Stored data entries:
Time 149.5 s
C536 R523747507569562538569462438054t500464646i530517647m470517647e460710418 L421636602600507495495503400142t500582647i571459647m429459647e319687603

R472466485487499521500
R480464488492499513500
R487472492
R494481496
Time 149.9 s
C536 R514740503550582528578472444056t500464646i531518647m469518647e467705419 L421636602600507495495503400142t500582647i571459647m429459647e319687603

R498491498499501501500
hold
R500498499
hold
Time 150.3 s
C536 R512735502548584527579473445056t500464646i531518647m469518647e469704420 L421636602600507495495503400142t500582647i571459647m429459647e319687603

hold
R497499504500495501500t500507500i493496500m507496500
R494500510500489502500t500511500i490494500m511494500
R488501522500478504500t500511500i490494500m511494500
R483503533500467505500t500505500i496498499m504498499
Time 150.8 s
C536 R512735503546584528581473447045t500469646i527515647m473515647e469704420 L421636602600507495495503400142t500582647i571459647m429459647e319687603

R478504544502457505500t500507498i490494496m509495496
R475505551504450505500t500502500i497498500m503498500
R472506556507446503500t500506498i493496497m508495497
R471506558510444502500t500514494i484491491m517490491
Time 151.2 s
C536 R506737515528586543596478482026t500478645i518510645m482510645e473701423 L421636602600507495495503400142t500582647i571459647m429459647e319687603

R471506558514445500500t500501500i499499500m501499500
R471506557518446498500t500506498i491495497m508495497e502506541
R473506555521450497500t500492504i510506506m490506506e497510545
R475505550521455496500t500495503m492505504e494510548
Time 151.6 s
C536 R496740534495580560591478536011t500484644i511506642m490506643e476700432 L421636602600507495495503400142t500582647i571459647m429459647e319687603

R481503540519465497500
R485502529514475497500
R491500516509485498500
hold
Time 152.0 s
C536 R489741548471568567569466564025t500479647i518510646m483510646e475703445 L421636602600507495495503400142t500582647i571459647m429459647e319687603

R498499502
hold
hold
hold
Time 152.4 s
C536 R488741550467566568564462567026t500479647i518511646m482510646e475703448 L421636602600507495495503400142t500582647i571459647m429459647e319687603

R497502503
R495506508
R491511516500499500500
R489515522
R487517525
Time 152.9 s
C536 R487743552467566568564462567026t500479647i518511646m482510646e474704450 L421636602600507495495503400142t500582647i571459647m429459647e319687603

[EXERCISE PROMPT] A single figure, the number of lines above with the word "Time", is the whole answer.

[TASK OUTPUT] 9